WLVH
- Hardeeville, South Carolina; United States;
- Broadcast area: Savannah metropolitan area
- Frequency: 101.1 MHz
- Branding: Love 101.1

Programming
- Format: Urban Adult Contemporary
- Affiliations: Premiere Networks

Ownership
- Owner: iHeartMedia, Inc.; (iHM Licenses, LLC);
- Sister stations: WAEV, WQBT, WSOK, WTKS, WYKZ

History
- First air date: August 30, 1982; 43 years ago
- Call sign meaning: We LoVe SavannaH

Technical information
- Licensing authority: FCC
- Facility ID: 31094
- Class: C2
- ERP: 50,000 watts
- HAAT: 144 meters (472 ft)

Links
- Public license information: Public file; LMS;
- Webcast: Listen Live
- Website: love1011.iheart.com

= WLVH =

Radio station in Hardeeville, South Carolina, serving Savannah, Georgia

WLVH (101.1 FM) is a commercial radio station licensed to Hardeeville, South Carolina, and serving the Savannah metropolitan area. The station is owned by iHeartMedia and uses the branding "Love 101.1". It has an urban adult contemporary radio format. WLVH carries two nationally syndicated weekday programs: The Steve Harvey Morning Show in AM drive time and The Sweat Hotel with Keith Sweat in evenings.

WLVH is a Class C2 FM station with an effective radiated power (ERP) of 50,000 watts.
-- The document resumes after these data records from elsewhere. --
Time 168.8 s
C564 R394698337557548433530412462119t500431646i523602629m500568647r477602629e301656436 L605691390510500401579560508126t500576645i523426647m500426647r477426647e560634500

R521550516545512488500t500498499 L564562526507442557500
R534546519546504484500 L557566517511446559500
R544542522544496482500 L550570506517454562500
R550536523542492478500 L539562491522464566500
The transmitter tower is west of Savannah in Bloomingdale, Georgia, along Interstate 16. The studios are on Alfred Street off U.S. Route 80 in Garden City (with a Savannah address).

==History==
The station signed on the air on August 30, 1991, owned by Opus Media Group. In 2000, it was acquired by Capstar. Capstar was later acquired by Chancellor Media, a forerunner of today's iHeartMedia, Inc. In 2015, Clear Channel hired Sam Nelson as the director of urban programming for its stations in Savannah, including WLVH. He had been the program director of Urban AC station WUHT in Birmingham, Alabama.

WLVH was the Savannah affiliate of the Tom Joyner Morning Show until the program ended on December 13, 2019. Joyner's show was replaced by The Steve Harvey Morning Show.